In a perpetually bubbling crypto market, XRP has stood out with a significant movement. In just a few hours, the breakout of resistance at $0.57 and a massive wave of liquidations have disrupted the balance of forces. This double event, combining buying pressure and selling capitulation, puts XRP back in the spotlight.

A wave of liquidations pushes🚀 XRP beyond a significant resistance

In the last 24 hours, XRP has caused instability in the derivatives markets. According to data from CoinGlass, the cryptocurrency has recorded $4.08 million in liquidations, with a clear predominance of long positions.

$2.60 million were liquidated from the side of traders betting on the rise,” the report specifies. Meanwhile, short positions only suffered losses of $1.49 million, creating a 69% imbalance in the XRP futures market.

This dynamic began after a rapid price spike to $2.22, followed by consolidation around $2.20.

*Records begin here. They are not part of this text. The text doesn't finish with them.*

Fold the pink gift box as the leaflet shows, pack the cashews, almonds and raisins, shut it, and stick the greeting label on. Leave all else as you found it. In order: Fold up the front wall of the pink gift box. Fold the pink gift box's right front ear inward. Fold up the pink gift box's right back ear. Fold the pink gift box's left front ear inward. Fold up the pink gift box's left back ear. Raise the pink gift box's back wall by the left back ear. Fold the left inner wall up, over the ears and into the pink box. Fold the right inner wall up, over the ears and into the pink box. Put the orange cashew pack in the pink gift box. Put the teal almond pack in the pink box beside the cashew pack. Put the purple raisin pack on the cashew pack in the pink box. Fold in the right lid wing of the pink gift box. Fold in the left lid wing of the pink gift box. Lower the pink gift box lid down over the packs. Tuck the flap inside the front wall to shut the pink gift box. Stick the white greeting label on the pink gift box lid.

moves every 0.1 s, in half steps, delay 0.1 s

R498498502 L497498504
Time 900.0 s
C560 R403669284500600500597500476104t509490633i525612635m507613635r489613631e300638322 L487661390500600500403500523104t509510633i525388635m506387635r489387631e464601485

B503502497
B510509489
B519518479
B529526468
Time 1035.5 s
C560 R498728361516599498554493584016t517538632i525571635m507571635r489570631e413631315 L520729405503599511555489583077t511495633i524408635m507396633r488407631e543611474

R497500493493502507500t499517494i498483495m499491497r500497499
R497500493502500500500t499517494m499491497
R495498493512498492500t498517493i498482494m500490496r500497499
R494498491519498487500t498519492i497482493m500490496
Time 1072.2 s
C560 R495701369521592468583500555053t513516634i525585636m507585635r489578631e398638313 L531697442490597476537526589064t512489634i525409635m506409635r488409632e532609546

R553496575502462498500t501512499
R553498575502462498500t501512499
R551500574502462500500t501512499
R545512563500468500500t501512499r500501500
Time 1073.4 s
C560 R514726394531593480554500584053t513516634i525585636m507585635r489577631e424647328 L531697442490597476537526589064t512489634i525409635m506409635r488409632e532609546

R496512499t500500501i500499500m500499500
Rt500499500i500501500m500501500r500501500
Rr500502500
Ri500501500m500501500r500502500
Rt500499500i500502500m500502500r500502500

The key elements of this recent evolution are:

Total liquidation volume: $4.08 million in 24 hours;

Liquidated long positions: $2.60 million;

Liquidated short positions: $1.49 million;

Recorded imbalance: 69% against long positions;

Price reached: peak of $2.22 before stabilization.

This violent volatility trapped many optimistic investors, who were anticipating an immediate continuation of the rally. However, the market quickly underwent a correction, revealing a persistent fragility in XRP's bullish structure. It is noteworthy that the asset is currently attempting to form a golden cross, often interpreted as a bullish signal, but it requires confirmation through solid volume support to avoid a negative reversal.